By: Business Daily
We have completed the first full financial year in the coronavirus pandemic (financial year 2020/2021) where governments have been forced to meet revenue targets and set agenda with the knowledge that there would inevitably be less income than in prior years.
In this budget season, Kenya and Uganda have read their respective budgets after planners and policy developers identifying how to raise revenues while spending in a manner that fosters economic growth.
A major lesson in the pandemic is the role technology plays, and this lesson can be applied to the budgeting process to limit revenue leakages and strengthen revenue assurance.
As expected last year, Kenya’s annual budget dropped to Sh2.7 trillion after crossing the Sh 3 trillion threshold in 2019. This was a result of the effect the pandemic had on the economy and the mitigation measures. This year the budget has once again risen to Sh3.66 trillion, making it the largest in the country’s history.
To fund the budget, Treasury projects a total revenue collection of Sh2.704 trillion, an increase of more than Sh200 billion from the 2020/2021 financial year. The government projects that Sh 1.78 trillion shall be raised through their activities, including collection of taxes.
Some of the measures being discussed to raise this is revising several taxation laws, including the Income Tax Act and Value Added Tax (VAT) Act. The remaining revenue is expected to be raised through Appropriation-in-Aid (AiA).
Across the border in Uganda, there was a 12.36 percent increase in their 2020 budget, setting it at USh45.5 trillion ($12.3 billion).
However, unlike in Kenya, the financial year 2021/2022 budget remains at a similar level, dropping only to USh44.7 trillion. Despite this, the issues facing the two countries are similar as both governments work towards financing their budgets and meeting their obligations while spending towards development.

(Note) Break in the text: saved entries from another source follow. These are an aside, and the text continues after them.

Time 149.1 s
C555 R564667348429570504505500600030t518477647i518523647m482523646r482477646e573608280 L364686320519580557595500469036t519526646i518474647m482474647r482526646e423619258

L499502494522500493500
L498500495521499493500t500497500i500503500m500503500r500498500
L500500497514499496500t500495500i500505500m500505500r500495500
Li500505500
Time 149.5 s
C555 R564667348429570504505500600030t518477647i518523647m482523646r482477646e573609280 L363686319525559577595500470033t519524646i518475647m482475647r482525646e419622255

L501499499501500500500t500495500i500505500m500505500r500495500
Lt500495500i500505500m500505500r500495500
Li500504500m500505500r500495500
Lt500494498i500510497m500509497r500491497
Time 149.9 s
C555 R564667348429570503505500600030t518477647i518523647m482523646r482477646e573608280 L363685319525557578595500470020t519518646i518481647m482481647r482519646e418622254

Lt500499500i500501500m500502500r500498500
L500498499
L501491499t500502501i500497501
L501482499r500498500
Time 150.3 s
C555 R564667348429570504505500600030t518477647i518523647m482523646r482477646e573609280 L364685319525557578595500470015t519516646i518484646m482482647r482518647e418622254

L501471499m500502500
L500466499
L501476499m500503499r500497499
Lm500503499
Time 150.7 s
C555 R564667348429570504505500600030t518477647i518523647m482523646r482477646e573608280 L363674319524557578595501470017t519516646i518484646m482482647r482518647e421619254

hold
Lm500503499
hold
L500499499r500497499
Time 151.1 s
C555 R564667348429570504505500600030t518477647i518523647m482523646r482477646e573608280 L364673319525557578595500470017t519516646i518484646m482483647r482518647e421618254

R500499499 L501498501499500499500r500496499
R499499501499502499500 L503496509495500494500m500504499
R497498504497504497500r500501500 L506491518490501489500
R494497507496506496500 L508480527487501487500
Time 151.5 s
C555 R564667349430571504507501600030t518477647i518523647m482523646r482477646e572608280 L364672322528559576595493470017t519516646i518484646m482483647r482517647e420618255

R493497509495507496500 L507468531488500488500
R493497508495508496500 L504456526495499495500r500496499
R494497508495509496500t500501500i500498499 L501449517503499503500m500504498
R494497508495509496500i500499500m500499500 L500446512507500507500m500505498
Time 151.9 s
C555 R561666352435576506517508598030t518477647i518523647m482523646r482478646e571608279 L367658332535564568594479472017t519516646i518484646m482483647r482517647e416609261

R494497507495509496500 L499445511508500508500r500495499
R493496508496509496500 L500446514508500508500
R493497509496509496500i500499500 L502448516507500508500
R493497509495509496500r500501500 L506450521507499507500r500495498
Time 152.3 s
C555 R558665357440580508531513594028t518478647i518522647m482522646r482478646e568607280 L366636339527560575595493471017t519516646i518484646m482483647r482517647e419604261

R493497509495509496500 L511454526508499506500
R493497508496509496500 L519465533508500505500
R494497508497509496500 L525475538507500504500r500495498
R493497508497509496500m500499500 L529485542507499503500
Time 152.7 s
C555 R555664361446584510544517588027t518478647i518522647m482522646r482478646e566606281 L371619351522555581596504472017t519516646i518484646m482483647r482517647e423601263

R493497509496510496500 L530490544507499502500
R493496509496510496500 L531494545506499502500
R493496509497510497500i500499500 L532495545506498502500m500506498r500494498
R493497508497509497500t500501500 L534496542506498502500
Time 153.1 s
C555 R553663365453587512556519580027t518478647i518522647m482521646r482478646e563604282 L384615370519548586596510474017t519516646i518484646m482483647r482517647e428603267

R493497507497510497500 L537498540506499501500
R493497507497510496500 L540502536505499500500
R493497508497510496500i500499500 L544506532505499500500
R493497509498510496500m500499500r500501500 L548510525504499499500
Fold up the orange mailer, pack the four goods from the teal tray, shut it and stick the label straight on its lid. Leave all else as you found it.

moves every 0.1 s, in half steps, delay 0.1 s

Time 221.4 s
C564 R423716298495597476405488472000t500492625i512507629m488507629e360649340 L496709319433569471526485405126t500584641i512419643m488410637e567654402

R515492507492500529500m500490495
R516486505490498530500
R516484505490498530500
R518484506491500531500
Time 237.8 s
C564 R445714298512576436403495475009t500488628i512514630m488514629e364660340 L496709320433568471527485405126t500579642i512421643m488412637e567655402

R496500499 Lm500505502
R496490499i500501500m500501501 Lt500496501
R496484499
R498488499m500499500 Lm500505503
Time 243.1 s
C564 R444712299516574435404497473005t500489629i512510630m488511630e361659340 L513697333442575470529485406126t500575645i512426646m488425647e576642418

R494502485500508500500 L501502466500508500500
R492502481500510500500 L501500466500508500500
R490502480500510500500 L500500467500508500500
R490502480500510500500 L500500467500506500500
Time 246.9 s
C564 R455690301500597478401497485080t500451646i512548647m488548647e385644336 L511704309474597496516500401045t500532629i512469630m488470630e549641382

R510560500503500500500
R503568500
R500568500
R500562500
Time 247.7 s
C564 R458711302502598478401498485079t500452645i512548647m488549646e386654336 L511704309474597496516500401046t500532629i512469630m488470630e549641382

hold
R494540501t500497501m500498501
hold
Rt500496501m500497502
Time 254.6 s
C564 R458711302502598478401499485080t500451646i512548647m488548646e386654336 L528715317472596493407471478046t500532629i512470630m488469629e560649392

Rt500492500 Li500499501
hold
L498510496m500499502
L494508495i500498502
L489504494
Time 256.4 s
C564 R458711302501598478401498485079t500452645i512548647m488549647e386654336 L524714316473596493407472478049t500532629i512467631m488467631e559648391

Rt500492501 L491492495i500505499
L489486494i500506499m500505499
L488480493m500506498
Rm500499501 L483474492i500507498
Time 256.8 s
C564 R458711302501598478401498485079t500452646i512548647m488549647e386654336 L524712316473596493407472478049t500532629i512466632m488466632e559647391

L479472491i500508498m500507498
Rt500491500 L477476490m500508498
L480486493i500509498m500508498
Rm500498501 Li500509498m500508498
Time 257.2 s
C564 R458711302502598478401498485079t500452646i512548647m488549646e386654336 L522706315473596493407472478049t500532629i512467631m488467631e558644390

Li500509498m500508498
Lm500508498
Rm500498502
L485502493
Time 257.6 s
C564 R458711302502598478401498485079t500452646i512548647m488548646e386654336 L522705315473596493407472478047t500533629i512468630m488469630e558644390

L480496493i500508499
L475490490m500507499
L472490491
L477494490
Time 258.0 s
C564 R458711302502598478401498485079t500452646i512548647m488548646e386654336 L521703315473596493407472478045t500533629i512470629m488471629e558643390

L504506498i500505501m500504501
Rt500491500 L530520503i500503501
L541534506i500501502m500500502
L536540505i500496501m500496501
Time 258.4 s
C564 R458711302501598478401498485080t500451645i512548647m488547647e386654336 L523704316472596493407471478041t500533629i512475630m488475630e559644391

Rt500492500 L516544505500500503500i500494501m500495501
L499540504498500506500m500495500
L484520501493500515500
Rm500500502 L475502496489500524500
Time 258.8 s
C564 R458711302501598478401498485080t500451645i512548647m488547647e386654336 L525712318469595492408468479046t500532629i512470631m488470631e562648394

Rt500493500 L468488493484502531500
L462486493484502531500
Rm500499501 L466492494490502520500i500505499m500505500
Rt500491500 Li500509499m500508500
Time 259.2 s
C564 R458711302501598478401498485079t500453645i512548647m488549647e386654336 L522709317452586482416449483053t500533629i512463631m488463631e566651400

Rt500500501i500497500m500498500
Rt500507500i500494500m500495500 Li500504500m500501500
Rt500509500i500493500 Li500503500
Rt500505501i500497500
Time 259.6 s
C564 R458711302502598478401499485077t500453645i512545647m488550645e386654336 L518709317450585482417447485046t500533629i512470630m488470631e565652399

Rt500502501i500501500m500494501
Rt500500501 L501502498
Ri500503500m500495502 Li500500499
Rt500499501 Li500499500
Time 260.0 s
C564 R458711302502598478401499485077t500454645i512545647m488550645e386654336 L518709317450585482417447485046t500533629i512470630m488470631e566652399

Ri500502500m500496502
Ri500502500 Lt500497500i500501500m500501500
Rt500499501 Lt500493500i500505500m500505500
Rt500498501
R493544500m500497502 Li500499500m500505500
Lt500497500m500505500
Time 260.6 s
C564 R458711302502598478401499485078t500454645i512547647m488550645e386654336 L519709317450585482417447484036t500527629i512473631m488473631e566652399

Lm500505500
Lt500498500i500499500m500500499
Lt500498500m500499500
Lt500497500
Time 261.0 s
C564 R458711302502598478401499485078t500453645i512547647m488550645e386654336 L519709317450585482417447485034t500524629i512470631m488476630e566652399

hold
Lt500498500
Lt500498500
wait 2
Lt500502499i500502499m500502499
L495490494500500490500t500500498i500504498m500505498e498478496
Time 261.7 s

As part of the Kenyan budget reading, we saw an increase in the amount of money invested in ICT and digital infrastructure. In addition to that, the onus of procuring and managing ICT and digital infrastructure has been decentralised and handed over to the individual ministries. This allows different areas of the government to employ systems and solutions that can strengthen their mandate, including collection of revenue and limiting its loss.
Data analysis is a step that has yet to be fully explored by tax administrations in East Africa, especially with the aid of technology.
Data is now an essential aspect of everyday life, more than ever. It can now be used to assess the effectiveness of policies and strategies employed by governments and regulators. It can also assist them in spotting trends and patterns that would assist in resource management.
One example of this is the extra revenue generated by Tanzania since the implementation of a mobile money monitoring system that allows the regulator to monitor transactions in real time. The effective collection and analysis of data can greatly assist data-driven decision making.
Digital technologies have also proven to be key in helping tax administrations meet their revenue assurance targets.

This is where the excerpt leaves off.